I used Yusupov's work in a recent post on opening theory -- Yusupov's 'General Principles of Opening Play' -- making it appropriate to examine his thinking about chess960. Lektion 1 (Lesson 1) is titled 'Unprotected Pawns / Weak Points' and starts with the same small table I gave in Undefended Pawns in Chess960 Start Positions, showing the number of start positions with specific counts of undefended Pawns. This is followed by an example game, Bacrot - Lanka, from the 2005 FiNet Open at Chess Classic Mainz (CCM5). The start position is shown in the following diagram.
Here are Yusupov's comments on the first few moves. (I used Google Translate for a basic translation, then cleaned it up based on my own limited understanding of German. It's still a rough translation, but the meaning comes through.)
If we look closer at this start position, we see that the Pg2 and of course its counterpart on g7 are unprotected.
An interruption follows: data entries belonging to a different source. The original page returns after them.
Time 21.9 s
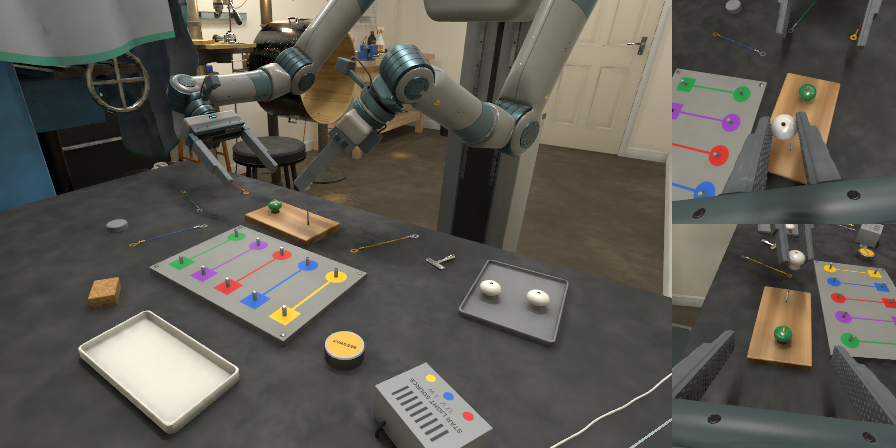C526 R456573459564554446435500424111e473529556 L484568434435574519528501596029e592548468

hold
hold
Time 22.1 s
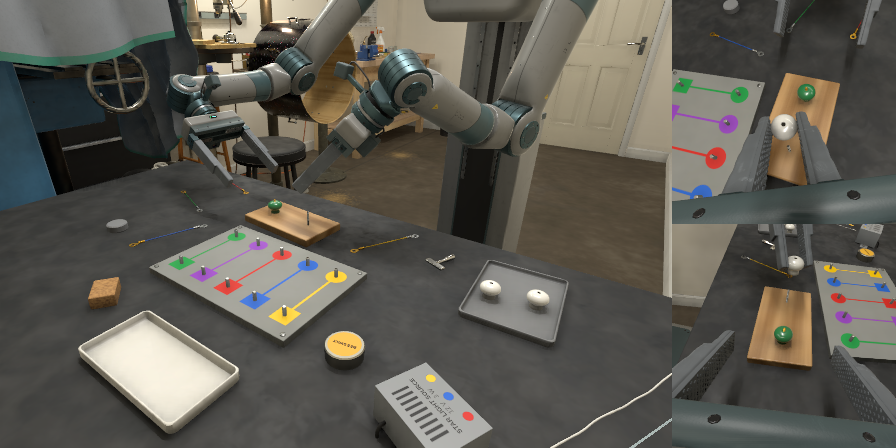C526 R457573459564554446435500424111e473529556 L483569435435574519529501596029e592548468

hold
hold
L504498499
These Pawns [Google: 'farmers' (!)] are currently considered weak. Of course, it is not necessary to defend them immediately, but you should not forget them!
1.e4 c5? - 1...e5 would have been better, but Lanka gladly plays the Sicilian defense in traditional chess, and can not resist to achieve this structure here. His reflex move leads to big difficulties.
2.f3! - White now attacks the Pawn on c5 with the Bg1 and at the same time opens the diagonal e1-h4 for his Queen.
2...Bb6? - Overlooks the second and far more serious threat. After the better 2...d6 follows also 3.Qg3 Ng6 4.Bxc5, and if 4...Qb5, White can protect both attacked pieces: 5.Nd3, and it is very questionable whether Black can demonstrate enough compensation for the Pawn.
3.Qg3+ - Wins neatly the Pg7.
Here GM Yusupov ends his analysis of the game. The second example in the lesson is an analysis of the complete game Shirov - Naiditsch from the same event. It starts with SP897 BRKBQRNN, one of four start positions with three undefended Pawns at the beginning.
The first lesson is followed by 39 more lessons. The complete course of 40 lessons is just one of eight courses, ranging from beginner to expert level. Is there a better exposition of chess960 available in any language?